As you may recall from the first paragraph, I had a nice winter coat on with really nice, deep pockets, which is exactly where my hands were safely, and warmly snuggled, completely useless to me, as I fell forward, unable to stop my momentum from taking me down into a face plant of my own. As my face bounced off the gravel, and settled onto the icy rocks, I started to howl with laughter, as if I was some lunatic that recently escaped from the hospital. My wife, and our friend came running over to me to see if I was OK, as they had seen how hard I had hit, and how I had landed. It was then that they starting laughing in delight at my plight, proclaiming that I got exactly what I deserved for laughing at a 4 yr old for falling on the ice. I kept laughing, I couldn’t agree more, I did deserve exactly what I got that night. My face was on fire, and it felt like it was swelling up to about 4 rimes it’s normal size, and there was blood. Lots of blood. I had fallen literally face first onto frozen over gravel, and I had the marks to prove it. My face was scraped up, I had a bloody nose, a black eye, and looked like I had just gone 15 rounds with Apollo Creed. Karma had come down, and made me her bitch right in front of everyone.

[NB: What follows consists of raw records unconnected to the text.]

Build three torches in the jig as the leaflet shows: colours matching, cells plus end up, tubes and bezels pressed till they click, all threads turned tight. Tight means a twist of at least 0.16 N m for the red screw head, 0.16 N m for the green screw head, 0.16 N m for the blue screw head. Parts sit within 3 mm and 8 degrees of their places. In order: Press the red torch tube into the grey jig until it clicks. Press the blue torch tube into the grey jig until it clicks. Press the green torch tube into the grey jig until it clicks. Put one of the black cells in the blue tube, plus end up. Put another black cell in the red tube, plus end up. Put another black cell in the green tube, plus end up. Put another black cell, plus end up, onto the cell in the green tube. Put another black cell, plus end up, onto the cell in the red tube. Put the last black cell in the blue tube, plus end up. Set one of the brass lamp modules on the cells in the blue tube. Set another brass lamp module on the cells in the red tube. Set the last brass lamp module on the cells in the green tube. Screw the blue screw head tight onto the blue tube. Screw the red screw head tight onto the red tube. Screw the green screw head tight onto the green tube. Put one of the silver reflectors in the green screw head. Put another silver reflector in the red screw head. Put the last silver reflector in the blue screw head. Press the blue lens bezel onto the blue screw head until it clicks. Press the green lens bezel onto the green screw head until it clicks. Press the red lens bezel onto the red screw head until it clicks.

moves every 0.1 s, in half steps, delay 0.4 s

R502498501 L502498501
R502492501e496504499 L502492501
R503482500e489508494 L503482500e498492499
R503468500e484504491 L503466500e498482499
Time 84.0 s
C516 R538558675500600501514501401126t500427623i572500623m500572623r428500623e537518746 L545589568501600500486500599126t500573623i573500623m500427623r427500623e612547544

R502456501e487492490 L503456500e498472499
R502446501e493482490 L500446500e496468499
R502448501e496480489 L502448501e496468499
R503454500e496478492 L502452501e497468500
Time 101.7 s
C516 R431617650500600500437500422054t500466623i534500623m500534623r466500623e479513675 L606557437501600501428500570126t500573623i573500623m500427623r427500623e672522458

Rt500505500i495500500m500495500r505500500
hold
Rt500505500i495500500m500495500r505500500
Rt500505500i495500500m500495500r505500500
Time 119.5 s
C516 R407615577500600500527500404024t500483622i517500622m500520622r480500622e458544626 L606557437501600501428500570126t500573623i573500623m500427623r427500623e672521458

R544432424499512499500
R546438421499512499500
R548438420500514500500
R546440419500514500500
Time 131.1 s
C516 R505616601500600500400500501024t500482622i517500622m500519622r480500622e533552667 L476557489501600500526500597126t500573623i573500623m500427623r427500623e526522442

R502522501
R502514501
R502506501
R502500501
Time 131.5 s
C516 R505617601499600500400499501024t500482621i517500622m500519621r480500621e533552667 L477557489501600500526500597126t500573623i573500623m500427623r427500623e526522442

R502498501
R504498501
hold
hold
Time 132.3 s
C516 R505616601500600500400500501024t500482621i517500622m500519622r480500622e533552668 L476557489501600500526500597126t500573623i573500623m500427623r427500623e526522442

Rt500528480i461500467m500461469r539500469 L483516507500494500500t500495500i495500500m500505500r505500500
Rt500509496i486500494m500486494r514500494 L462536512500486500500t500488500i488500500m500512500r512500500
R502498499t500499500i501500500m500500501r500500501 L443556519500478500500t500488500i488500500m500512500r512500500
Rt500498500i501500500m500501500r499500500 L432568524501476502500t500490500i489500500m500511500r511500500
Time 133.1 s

After briefly laying in the parking lot, I managed to pick myself up, the ladies still laughing while tending to Michael while reminding me that I had gotten exactly what I had coming to me, and get us all in the car, and heading home. My face hurt like hell, my mouth was dry, and wanted to wash the gravel out of my face so we stopped at my local watering hole where I was well known by the regulars so I could grab a drink to numb the pain in my face, and the indignity of my wounds, and how I had obtained them. Immediately everyone looks at us as we enter the bar, and their faces are all shocked at my appearance. Friends yelled out that it looks like I finally said something to the wrong person, or that my wife finally got tired of my shit, the catcalls were nothing compared to the howls of laughter echoing off the bar walls when later they were told the true story of what happened. It is to their credit that they were unanimous in their opinion that I had indeed gotten what I had deserved. We had a few more drinks, and we went home so I could lick my wounds. The indignity of that night was matched only by the next 3 weeks where I had to relay this story to everyone I met. As a field service engineer, I met a lot, and I mean A LOT of people in the course of my job who all seems to agree that I did indeed get what I deserved for laughing at a child. The experience wasn’t a total loss, as I had come to know that bitch Karma on a very intimate basis, non believer in her powers no longer. Never again would I doubt her power. I must admit though, I would do it all over again in a heartbeat only so I could relive that magical moment that little prick Michael fell down before it all went sideways for me.